Une approche clinique consiste à traiter de manière empirique les personnes exposées au tabac qui sont symptomatiques, indépendamment des mesures spirométriques. Pr Don Sin
 

Leur nombre n’est pas négligeable : en 2016, dans l’étude observationnelle SPIROMICS (Subpopulations and Intermediate Outcome Measures in COPD Study) [2], 50 % des personnes ayant des antécédents de tabagisme et une fonction pulmonaire préservée à la spirométrie présentaient des symptômes respiratoires importants. Environ un tiers utilisaient des bronchodilatateurs inhalés, des glucocorticoïdes inhalés ou les deux.

Elles étaient trois fois plus susceptibles d’avoir des exacerbations et plus de dix fois d’être hospitalisées par comparaison aux personnes asymptomatiques ex-fumeuses. « De ces données est née l’hypothèse qu’une intervention thérapeutique précoce pourrait diminuer les symptômes chez ces patients », poursuit-il.

Pour cette raison, il était important de se pencher « sur une pratique courante en pneumologie et en médecine générale mais qui n’a jamais été évaluée, donc sans niveau de preuve », ajoutait le Pr Chantal Raherison-Semjen (CHU Pointe-à-Pitre) et ancienne présidente de la Société de pneumologie de langue Française, présente au congrès de l’ERS.

C’était l’objectif de la nouvelle étude présentée au congrès européen par la Dre Meilan K. Han (Division of Pulmonary and Critical Care, Université du Michigan, États-Unis), un essai contrôlé randomisé (Redefining Therapy in Early COPD [RETHINC]) qui a évalué les effets de 12 semaines de traitement deux fois par jour avec de l’indacatérol (bêta-2-agoniste, 27,5μg) associé à du glycopyrronium (antagoniste des récepteurs muscariniques – anticholinergique – de longue durée d’action, 15,6μg) comparé à un placebo sur les symptômes pulmonaires et l’état de santé de 535 personnes symptomatiques, exposées par le passé au tabac (au moins 10 paquets/années) et dont la fonction pulmonaire est préservée par spirométrie.

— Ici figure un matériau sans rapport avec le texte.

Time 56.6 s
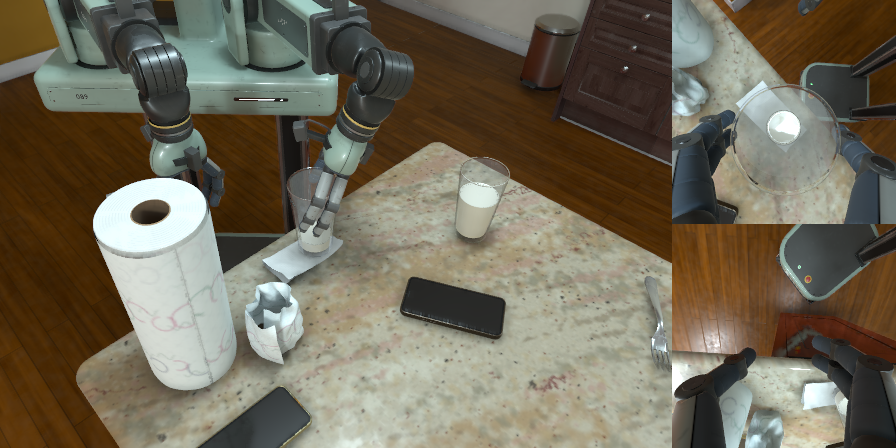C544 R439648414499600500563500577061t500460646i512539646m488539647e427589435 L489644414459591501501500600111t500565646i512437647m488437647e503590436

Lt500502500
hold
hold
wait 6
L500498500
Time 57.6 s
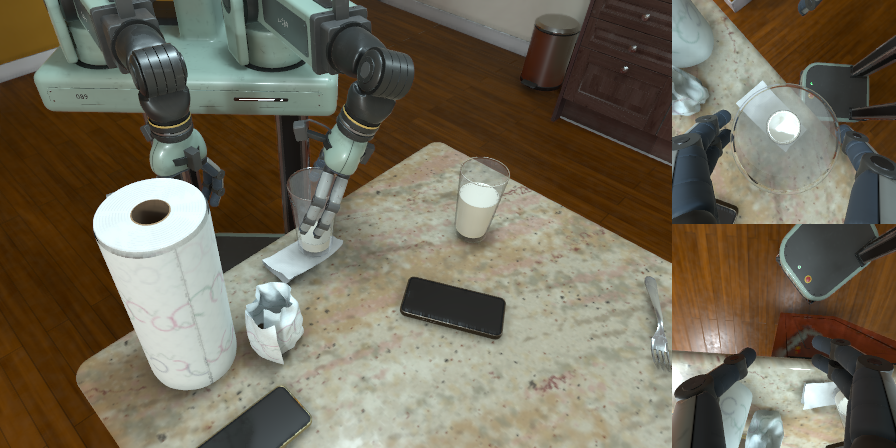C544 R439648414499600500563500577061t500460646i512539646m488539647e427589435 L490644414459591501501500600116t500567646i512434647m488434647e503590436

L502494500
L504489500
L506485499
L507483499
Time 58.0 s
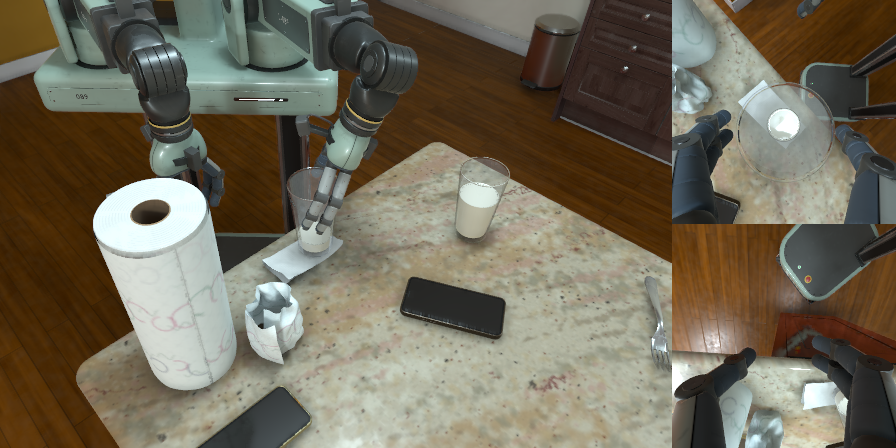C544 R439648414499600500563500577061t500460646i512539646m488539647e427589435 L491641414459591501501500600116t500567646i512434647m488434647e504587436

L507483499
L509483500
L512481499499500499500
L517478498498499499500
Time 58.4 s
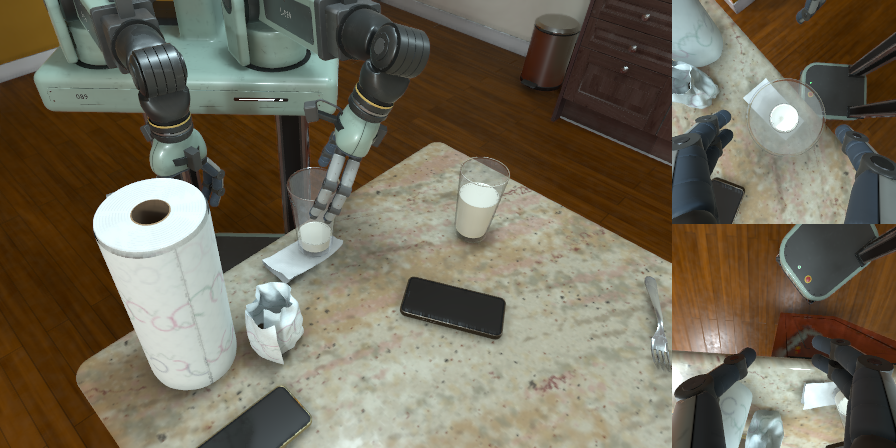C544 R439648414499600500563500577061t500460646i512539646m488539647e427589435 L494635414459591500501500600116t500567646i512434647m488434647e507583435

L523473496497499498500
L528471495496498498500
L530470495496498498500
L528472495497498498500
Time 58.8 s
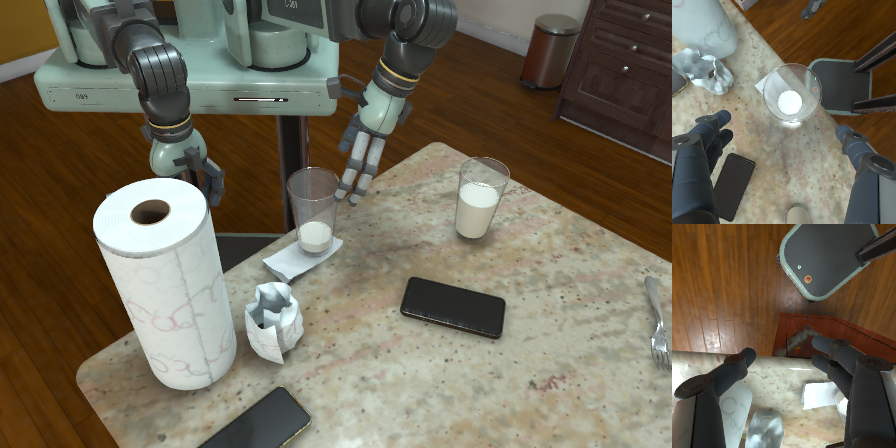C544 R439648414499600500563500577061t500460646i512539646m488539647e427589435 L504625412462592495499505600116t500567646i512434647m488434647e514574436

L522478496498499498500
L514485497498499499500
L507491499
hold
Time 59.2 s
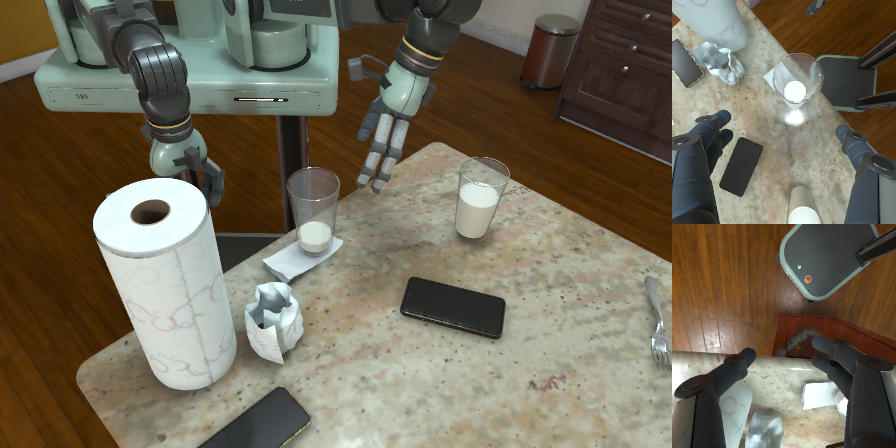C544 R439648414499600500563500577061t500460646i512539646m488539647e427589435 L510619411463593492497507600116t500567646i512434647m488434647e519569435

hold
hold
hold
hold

Les symptômes respiratoires étaient définis par un score au test d’évaluation de la BPCO d’au moins 10 (les scores vont de 0 à 40, les plus élevés indiquant des symptômes plus graves) et la fonction pulmonaire préservée à la spirométrie (rapport du volume expiratoire maximal en 1 seconde [FEV1] à la capacité vitale forcée [FVC] ≥ 0,70 et FVC ≥ 70 % de la valeur prédite après utilisation d’un bronchodilatateur).

Le critère principal était une diminution d’au moins 4 points, c’est-à-dire une amélioration, du score du questionnaire respiratoire de Saint-Georges (SGRQ) après 12 semaines sans traitement.

« Nous avons constaté que l’utilisation d’une bithérapie fixe avec un β2-agoniste à longue durée d’action (LABA) et un antagoniste muscarinique à longue durée d’action (LAMA) ne diminuait pas significativement les symptômes, explique la chercheuse, bien que l’expiration forcée moyenne volume en 1 seconde – la mesure spirométrique la plus robuste de la fonction pulmonaire – a augmenté d’environ 40ml dans le groupe traité. »

Dans les chiffres, 128 des 227 participants (56,4 %) du groupe de traitement et 144 des 244 (59,0 %) du groupe placebo ont présenté une diminution de 4 points du score SGRQ (différence de -2,6 points de pourcentage ; intervalle de confiance [IC] à 95 %, -11,6 à 6,3 ; rapport des cotes ajustées, 0,91 ; IC à 95 %, 0,60 à 1,37 ; P = 0,65).

Réserver les bronchodilatateurs à longue durée d’action aux seuls patients BPCO ?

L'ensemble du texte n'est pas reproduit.